Chart on Zillow, Trulia, Redfin, Move.com financesThe author, Brad Stone, starts off by noting that Internet real estate aggregators Zillow, Trulia, and Realtor.com (owned by Move.com) and online brokerage Redfin are attracting plenty of visitors and, for some, generating plenty of revenue (see chart, right).

“It all looks at first glance like the same kind of electronic marketplace that has eliminated travel agents, decimated classified ads, depressed stock brokers, and taken the swagger out of car dealers,” he writes.

But that assumption misses a couple of key factors.

First, the electronic marketplace eliminates the bricks-and-mortar marketplace only if it benefits the consumer. On the whole, consumers are smart. They’re motivated. They’re shrewd about bargains. And if they can do something on their own quickly, easily, and effectively while saving money, you can be sure they’ll do it.

That’s why Expedia.com has supplanted travel agents, online banking and ATMs have reduced banks’ physical footprints, and Amazon.com has become a behemoth in the book industry.

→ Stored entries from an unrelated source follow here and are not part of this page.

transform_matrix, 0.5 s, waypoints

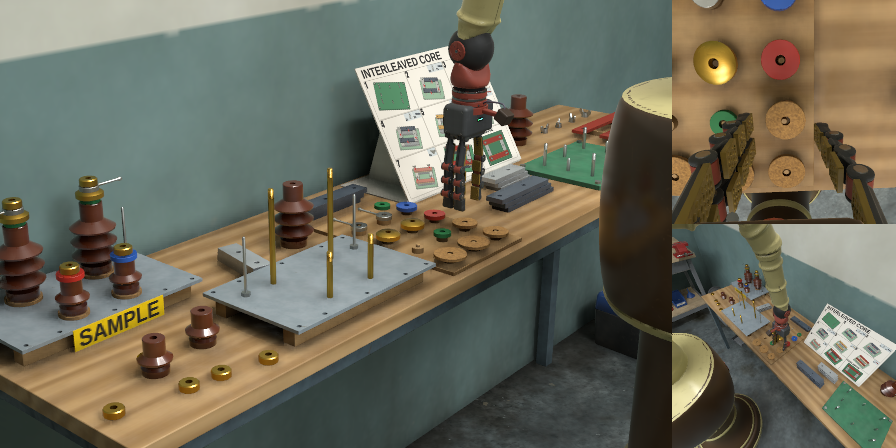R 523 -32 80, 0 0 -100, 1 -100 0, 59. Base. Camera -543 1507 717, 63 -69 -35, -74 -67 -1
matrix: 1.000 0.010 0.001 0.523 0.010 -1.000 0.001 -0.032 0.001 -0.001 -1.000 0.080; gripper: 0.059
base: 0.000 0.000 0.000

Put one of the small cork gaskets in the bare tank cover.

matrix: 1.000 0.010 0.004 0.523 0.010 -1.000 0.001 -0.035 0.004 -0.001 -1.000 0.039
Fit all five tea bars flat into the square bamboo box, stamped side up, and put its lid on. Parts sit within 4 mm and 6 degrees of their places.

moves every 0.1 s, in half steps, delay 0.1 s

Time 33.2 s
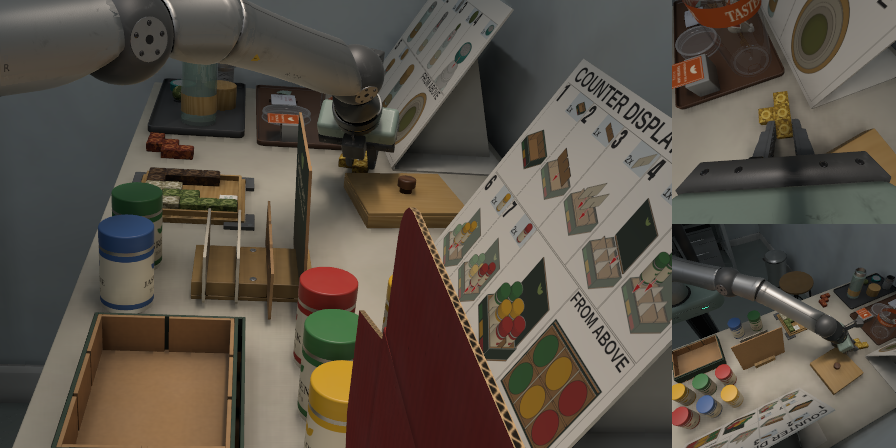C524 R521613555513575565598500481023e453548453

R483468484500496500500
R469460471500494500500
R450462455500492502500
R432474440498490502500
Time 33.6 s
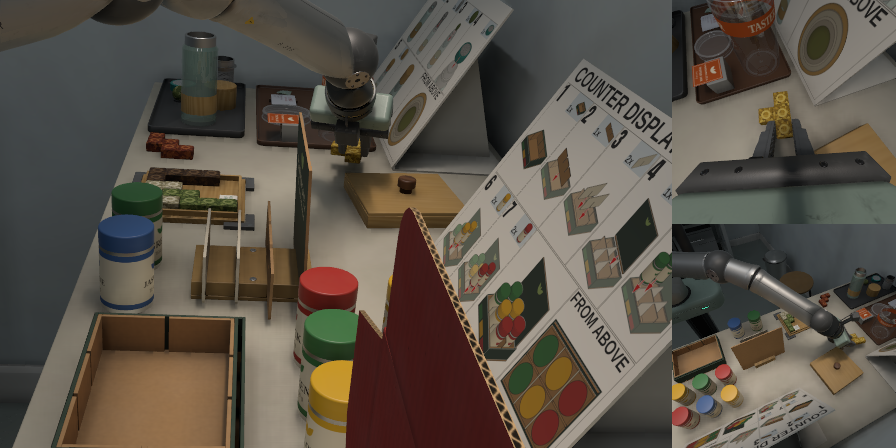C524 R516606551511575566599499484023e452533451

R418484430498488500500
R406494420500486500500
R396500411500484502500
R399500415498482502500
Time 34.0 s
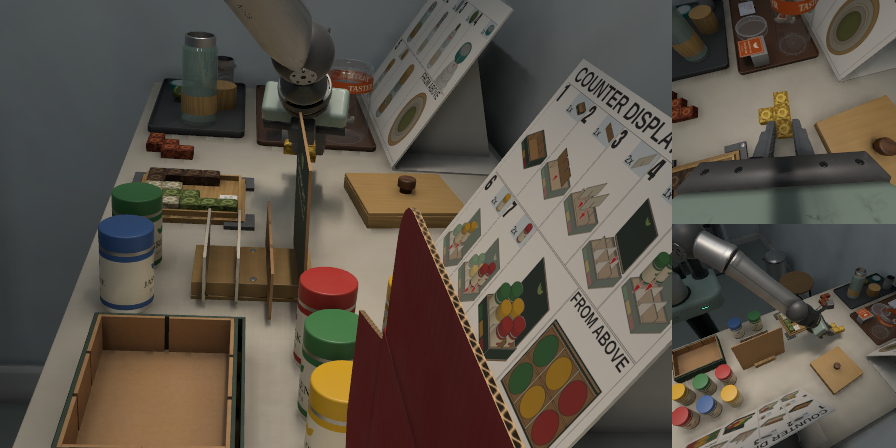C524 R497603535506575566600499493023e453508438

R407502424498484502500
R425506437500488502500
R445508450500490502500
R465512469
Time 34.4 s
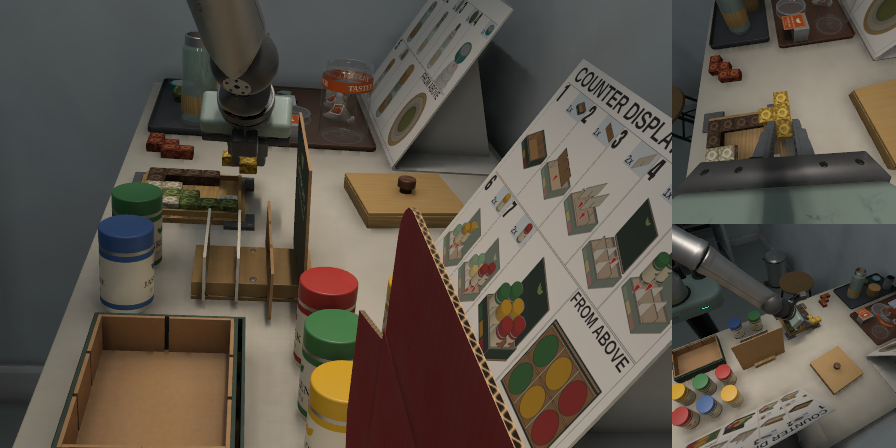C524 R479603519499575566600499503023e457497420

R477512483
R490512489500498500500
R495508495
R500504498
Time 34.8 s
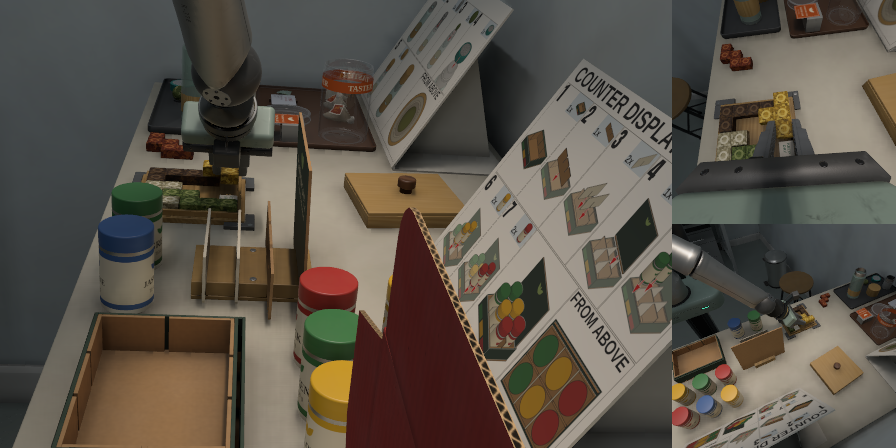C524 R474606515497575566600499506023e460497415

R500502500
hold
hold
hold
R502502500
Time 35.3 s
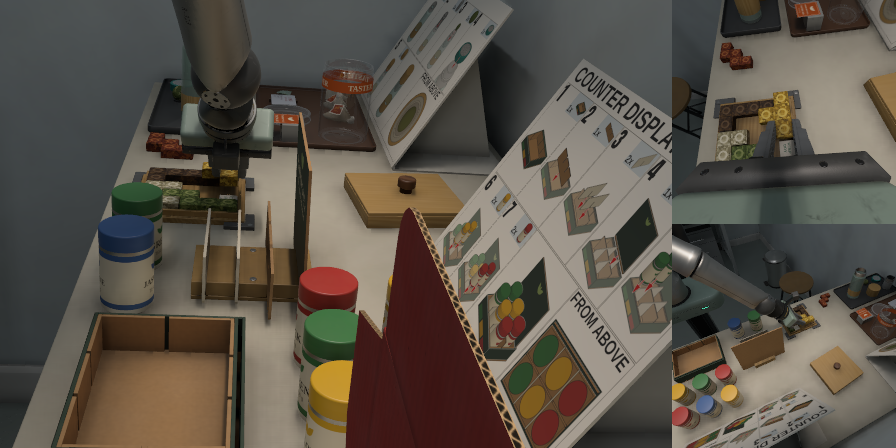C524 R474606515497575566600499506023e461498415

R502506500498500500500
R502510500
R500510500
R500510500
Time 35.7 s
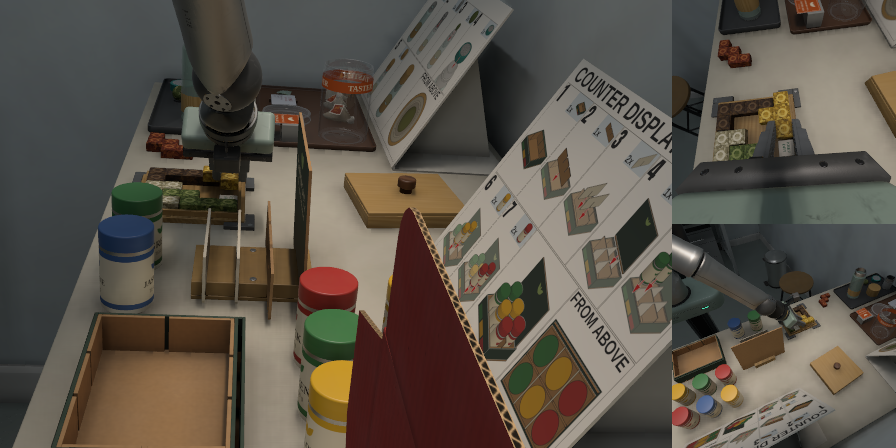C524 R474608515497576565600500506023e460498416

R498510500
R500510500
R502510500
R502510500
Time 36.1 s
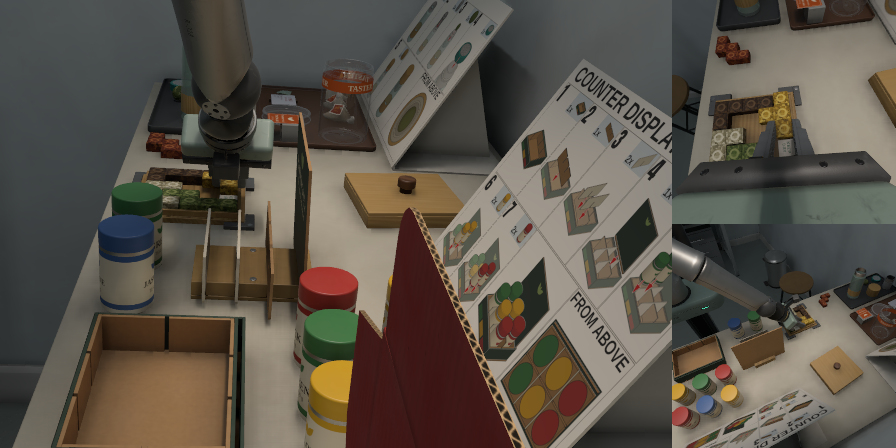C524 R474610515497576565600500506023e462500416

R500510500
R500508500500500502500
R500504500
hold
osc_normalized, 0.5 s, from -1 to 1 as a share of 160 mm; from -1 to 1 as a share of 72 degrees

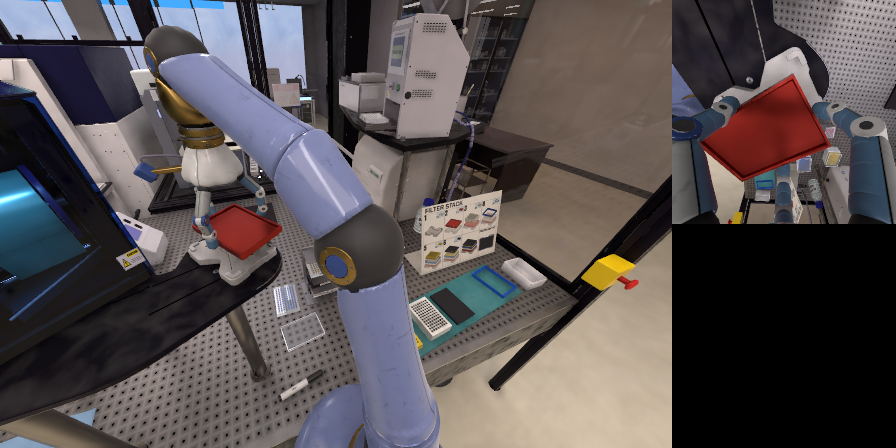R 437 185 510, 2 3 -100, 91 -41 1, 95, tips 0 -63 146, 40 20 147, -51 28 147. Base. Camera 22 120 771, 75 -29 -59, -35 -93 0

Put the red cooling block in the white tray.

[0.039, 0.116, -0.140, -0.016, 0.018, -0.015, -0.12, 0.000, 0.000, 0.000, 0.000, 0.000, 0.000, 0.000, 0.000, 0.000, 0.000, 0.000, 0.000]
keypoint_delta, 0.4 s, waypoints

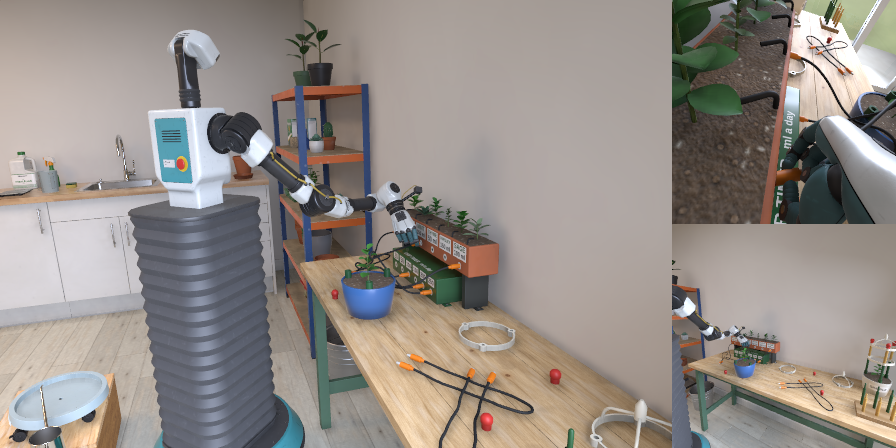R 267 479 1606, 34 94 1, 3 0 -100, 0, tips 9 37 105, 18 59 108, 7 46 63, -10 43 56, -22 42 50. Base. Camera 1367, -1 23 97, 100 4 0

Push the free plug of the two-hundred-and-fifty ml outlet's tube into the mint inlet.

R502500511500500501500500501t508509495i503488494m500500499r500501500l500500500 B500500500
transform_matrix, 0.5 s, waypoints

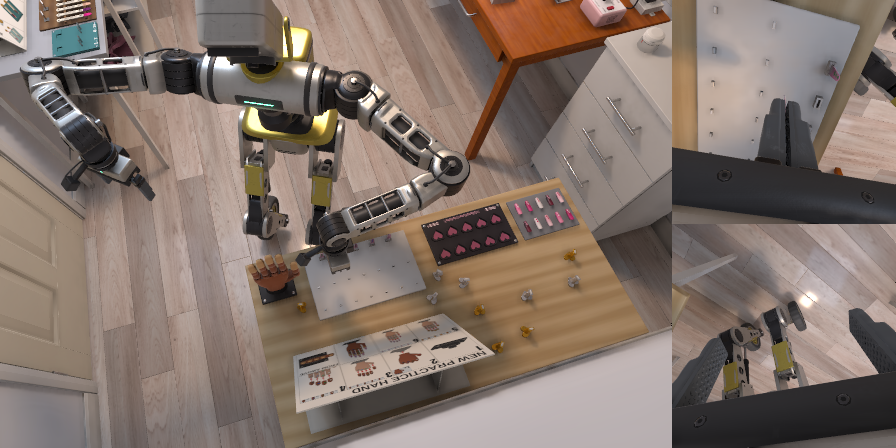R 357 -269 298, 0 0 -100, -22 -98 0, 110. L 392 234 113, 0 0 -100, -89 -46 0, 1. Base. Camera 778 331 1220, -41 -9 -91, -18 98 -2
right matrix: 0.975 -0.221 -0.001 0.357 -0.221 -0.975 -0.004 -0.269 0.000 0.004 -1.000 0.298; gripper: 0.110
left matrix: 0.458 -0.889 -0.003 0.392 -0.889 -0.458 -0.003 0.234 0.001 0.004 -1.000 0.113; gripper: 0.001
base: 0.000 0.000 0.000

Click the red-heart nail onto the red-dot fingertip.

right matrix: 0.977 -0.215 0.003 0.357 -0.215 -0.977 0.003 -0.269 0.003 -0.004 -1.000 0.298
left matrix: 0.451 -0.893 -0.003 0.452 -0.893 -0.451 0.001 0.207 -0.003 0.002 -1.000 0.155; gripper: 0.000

Consumers saw the benefits and jumped aboard in droves.

If it hasn’t happened with the real estate industry despite all the efforts of Redfin and its ilk, it’s not a marketing failure: It’s a value proposition failure.

Second, electronic beats real only if the end product is homogeneous. A book is a book is a book. To a slightly lesser extent, you can say the same about a hotel room, a plane flight, or a stock transaction. But almost every house is different. Not just structurally, but for the “it just feels right” qualities that make a house the right home for one person or another, and for the context of place that surrounds it.

Buying or not buying a home can come down to a purely visceral reaction: how it smells, if you like the view, if the small rooms make you feel cozy or suffocated.

Seriously: Have you ever “felt” something about a plane ticket?

Consumers Aren’t Stupid

Stone’s article, like many others addressing this question, seems to suggest that consumers would stop using real estate professionals if they just thought about it for a minute.

Please. In an age when almost limitless real estate information is at our fingertips, suggesting that consumers are somehow oblivious to the realities of a real estate transaction is foolish.

Stone’s article takes this tack when he cites studies that show, presumably, just how untrustworthy our industry can be – including one that alleges “collusion” and one that suggests people who sell their homes by themselves get better prices. The unspoken conclusion is that if, despite these obvious problems, people still use real estate professionals … well, consumers must be stupid!

But a closer looks suggests these studies may not tell the whole story – or are significantly behind the times.

For example, in a 2008 study, economists Steven D. Levitt (yes, the guy behind “Freakonomics”) and Chad Syverson discuss the collusion argument:

“If a buyer’s agent offers clients low-cost access to online home listings, for example, other agents can refuse to make their own listings available through such channels. Or, if a seller’s agent cuts her commission rate, other agents may be able to steer their potential buyers away from her listings.”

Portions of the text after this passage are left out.